После таких слов секретаря ему стало не по себе. Он закрыл тяжелую дубовую дверь райкома партии и тяжело спустился по мраморным ступенькам на улицу. Асфальт был весь в рытвинах и колдобинах. И тогда у него родилась мысль, что он чем-то схож с этими колдобинами которые не позволяют свободно ездить тем кто решил всю свою жизнь прожить за этими массивными дубовыми дверьми. А чтобы эти колдобины не превращались в ямы их изредка реставрируют, хотя знают, что они снова появятся до новой реставрации. Эта аллегория его рассмешила. Нет я не колдобина и я не яма которая мешает движению, я просто человек, которому ничего человеческое не чуждо. И тем не менее я остаюсь при своем мнении.
Вскоре в областной газете напечатали его, урезанную наполовину статью. Редакторская колонка призывавшая всех и вся борется с бюрократами и бюрократией и словом не обмолвилась — как же наказаны виновники волокиты и бесчеловечного отношения к нуждам старых и новых ветеранов.
— Вот и пример урезанной гласности, — подумал про себя военрук. Всех удивляла его способность везде успевать, школа — мастерская, где он вот уже несколько месяцев лепил скульптуру «Мальчишки», туристический клуб и наконец дом. Лена уже махнула на него и его занятия рукой и лишь время от времени поругивала за то, что совсем от дома отбился.
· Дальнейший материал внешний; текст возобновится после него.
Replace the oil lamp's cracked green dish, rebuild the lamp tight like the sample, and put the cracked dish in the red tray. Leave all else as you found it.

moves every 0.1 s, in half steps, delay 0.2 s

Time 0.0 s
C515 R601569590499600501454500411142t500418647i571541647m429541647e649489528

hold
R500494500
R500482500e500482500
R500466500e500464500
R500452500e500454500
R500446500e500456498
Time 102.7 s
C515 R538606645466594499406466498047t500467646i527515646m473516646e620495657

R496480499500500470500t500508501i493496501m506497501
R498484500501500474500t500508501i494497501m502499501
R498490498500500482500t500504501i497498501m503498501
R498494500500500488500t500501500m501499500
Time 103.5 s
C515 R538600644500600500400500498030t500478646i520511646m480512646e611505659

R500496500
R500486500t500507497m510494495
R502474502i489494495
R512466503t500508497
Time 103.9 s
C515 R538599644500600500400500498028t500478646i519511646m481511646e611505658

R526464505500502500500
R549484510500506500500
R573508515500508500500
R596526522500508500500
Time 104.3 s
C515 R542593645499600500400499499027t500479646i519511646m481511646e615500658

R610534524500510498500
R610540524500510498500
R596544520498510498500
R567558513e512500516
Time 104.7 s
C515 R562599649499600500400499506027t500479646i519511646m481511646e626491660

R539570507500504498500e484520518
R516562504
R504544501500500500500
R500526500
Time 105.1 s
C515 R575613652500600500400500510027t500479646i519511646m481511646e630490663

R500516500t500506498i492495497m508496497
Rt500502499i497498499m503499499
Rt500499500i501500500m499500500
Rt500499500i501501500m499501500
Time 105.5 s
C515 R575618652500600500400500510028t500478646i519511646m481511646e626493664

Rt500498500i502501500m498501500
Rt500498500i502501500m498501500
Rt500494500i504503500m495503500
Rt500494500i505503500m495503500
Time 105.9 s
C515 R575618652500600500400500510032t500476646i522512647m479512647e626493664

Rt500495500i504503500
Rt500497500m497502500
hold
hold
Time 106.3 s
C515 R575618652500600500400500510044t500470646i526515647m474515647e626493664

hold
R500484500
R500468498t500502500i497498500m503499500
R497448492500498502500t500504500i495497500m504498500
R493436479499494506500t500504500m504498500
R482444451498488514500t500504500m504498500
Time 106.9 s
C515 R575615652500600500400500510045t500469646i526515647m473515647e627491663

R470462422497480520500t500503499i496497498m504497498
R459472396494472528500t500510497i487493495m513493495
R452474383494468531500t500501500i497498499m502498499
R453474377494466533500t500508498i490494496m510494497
И все-таки самая большая радость для него была, когда младшенькая дочурка еще не спала. В комнате крику и шума бывало больше чем в то время когда он бесился с сыновьями. Сашка к тому времени уже настоящим хозяином в доме был. И воды принесет и дров наколет и печь растопит и подзатыльников младшим надает, если те ненароком набедокурят.
Однажды лазая по чердаку в поисках старого радиоприемника, из деталей которого он хотел смастерить плату для сломавшегося транзистора, Сашка увидел ящик, который был закрыт на малюсенький замок. Ему стало любопытно, что же там лежит. Поковырявшись гвоздиком он легко открыл замок и в глубине ящика вперемешку с конспектами увидел две сшитые вместе общие тетради. На белой обложке первой четким отцовским почерком было выведено «стихи». Сашка прочитал несколько стихотворений в начале тетради и с гордостью подумал об отце.